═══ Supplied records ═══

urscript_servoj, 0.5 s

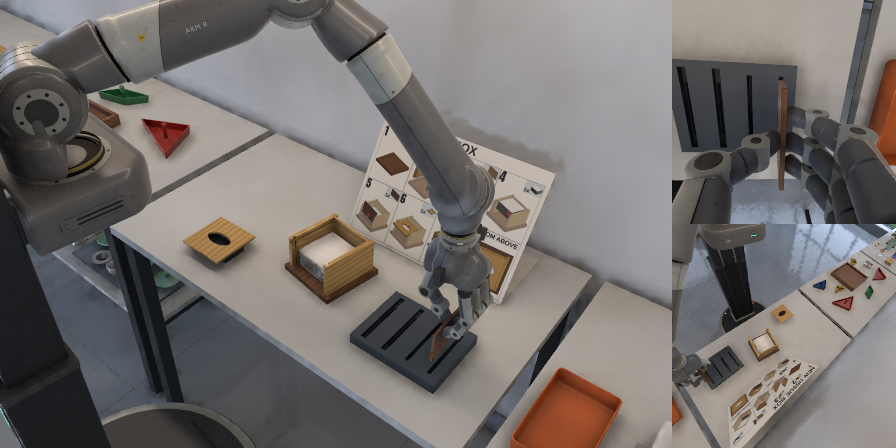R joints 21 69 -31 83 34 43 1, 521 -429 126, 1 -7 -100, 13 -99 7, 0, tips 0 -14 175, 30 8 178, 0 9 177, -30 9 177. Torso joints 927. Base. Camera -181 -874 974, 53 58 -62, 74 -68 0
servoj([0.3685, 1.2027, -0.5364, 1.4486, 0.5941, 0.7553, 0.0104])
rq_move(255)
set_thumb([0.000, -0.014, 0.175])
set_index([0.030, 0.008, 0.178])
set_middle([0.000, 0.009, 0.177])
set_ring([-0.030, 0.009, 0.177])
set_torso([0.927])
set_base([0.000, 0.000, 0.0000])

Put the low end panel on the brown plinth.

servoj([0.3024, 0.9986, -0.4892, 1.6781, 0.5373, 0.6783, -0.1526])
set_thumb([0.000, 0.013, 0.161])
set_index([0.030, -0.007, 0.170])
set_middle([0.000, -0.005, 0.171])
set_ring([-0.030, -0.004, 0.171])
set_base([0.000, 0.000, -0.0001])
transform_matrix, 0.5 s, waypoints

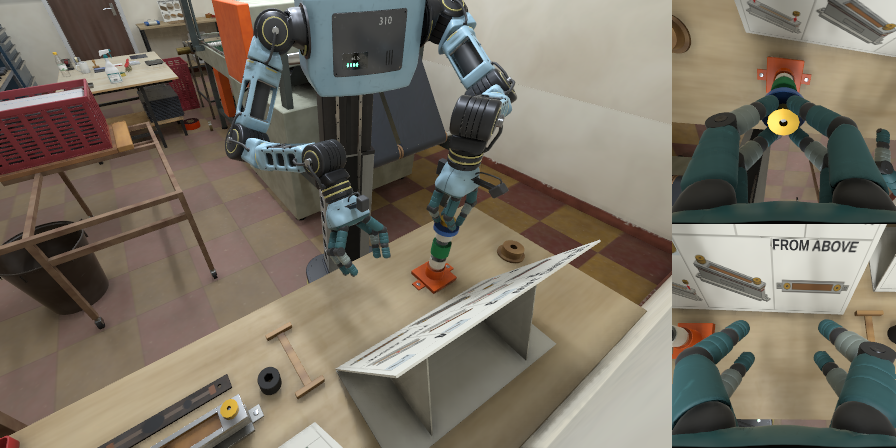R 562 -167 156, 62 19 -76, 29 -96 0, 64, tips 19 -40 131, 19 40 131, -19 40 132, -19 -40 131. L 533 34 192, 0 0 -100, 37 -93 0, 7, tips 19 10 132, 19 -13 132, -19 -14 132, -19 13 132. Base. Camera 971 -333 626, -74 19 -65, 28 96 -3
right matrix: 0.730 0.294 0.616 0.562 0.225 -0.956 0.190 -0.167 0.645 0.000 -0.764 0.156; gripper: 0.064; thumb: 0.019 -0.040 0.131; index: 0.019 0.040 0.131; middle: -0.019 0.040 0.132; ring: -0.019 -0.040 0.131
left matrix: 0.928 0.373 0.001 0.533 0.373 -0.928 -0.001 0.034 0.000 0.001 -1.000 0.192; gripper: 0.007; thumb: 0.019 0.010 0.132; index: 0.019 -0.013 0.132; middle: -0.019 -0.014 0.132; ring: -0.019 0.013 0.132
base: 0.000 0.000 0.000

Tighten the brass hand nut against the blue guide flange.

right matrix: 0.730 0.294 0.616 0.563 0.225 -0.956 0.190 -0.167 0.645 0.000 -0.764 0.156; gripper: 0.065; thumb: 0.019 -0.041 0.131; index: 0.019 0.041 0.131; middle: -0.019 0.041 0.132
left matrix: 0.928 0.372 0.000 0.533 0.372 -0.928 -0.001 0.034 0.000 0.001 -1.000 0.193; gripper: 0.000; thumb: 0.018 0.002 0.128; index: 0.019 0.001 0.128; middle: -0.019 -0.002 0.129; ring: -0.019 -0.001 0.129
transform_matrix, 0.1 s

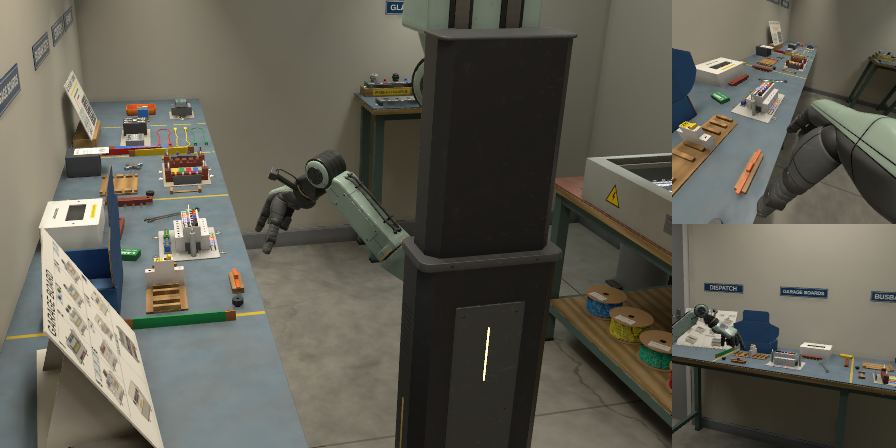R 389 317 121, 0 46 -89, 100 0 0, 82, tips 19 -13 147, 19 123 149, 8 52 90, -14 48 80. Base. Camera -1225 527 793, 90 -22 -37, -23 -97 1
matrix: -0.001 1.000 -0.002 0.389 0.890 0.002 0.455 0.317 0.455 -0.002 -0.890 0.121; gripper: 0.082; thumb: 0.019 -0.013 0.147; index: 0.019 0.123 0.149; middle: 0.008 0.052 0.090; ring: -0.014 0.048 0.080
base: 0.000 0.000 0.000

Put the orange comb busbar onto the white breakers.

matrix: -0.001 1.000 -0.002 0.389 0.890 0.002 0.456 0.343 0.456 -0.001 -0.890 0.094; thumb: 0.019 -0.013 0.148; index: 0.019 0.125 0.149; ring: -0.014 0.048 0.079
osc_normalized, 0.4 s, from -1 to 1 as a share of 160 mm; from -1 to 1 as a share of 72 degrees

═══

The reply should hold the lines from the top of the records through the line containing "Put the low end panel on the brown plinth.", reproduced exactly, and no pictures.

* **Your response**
urscript_servoj, 0.5 s

R joints 21 69 -31 83 34 43 1, 521 -429 126, 1 -7 -100, 13 -99 7, 0, tips 0 -14 175, 30 8 178, 0 9 177, -30 9 177. Torso joints 927. Base. Camera -181 -874 974, 53 58 -62, 74 -68 0
servoj([0.3685, 1.2027, -0.5364, 1.4486, 0.5941, 0.7553, 0.0104])
rq_move(255)
set_thumb([0.000, -0.014, 0.175])
set_index([0.030, 0.008, 0.178])
set_middle([0.000, 0.009, 0.177])
set_ring([-0.030, 0.009, 0.177])
set_torso([0.927])
set_base([0.000, 0.000, 0.0000])

Put the low end panel on the brown plinth.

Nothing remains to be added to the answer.